Два старика-земляка беседовали долго, во время разговора Максим Монгужукович делал записи на листочке бумаги. Потом, когда не смог найти этот листочек, очень огорчился, но затем успокоился. Но с тех пор – вплоть до его смерти, а ушел он из жизни в восемьдесят девять лет – 28 июля 1999 года – мы отмечали папин день рождения дважды в год: 2 мая и 15 сентября.

Возможные воинственные родственники

Происхождение родового имени Мунзук, ставшего впоследствии, при паспортизации, фамилией папы, нам не было известно.

Возможно, его тайна кроется в вышедшем в 2007 и 2008 годах семитомнике «Урянхай. Тыва дептер», составителем которого является Сергей Шойгу. Читая в первом томе введение, на пятидесятой странице наткнулась на интересную информацию:

«Аттила, по прозванию «Бич Божий», – предводитель гуннов, т.е. западных хуннов, ушедших из центрально-азиатских степей еще в первые века н.э., сын вождя хуннов Мундцука (удивительно созвучно с тувинским именем Мунзук). С 445 года, встав во главе гуннского союза племен, он создал огромную империю, которая простиралась от Волги и Урала до Южной Германии и от Балтийского моря до Кавказа».

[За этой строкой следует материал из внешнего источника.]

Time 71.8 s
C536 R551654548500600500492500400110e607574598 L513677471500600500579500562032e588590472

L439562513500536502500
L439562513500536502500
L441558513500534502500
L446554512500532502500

Действительно, имя Мунзук очень созвучно с именем вождя хуннов – Мундцук. И вот что любопытно, иногда фамилию папы так и писали! После выхода в 1975 году на мировые экраны фильма «Дерсу Узала» появлялись многочисленные статьи и рецензии. Очень часто их авторы делали ошибку в написании фамилии исполнителя Дерсу: то Мундзук, то Мундцук.

Но в отличие от своих возможных древних родственников папа не был воинственным, хотя в молодости и участвовал в подавлении контрреволюционных мятежей, а затем даже выучился на танкиста.

Смутные образы

Мунзук почти не помнил своего детства. Он часто задавал себе этот вопрос: почему, может быть, позднее развитие? В памяти всплывали лишь какие-то моменты без всякой хронологии, смутные образы.

Образ дома – помещение, в котором было тесно не от количества людей, а от обилия каких-то тюков. Родственники подтверждали: семья не имела своей юрты, жила, в основном, в помещениях, предназначенных для хранения утвари и добра хозяев – в маленьких хозяйственных юртах или берестяных чумах.

Помнил, что родители никогда не сидели без дела, и еще: ему не позволяли заходить в большую белую юрту, которая стояла неподалеку. Иногда в воспоминаниях возникал образ ламы, которому служили папа и мама. Всплывали и радостные картинки: отец возвращается с удачной охоты!

Он не помнил лиц своих старших сестер. Не понимал, куда они вдруг исчезали, лишь однажды, когда увидел бездыханное тело одной из них, ощутил боль – где-то в груди.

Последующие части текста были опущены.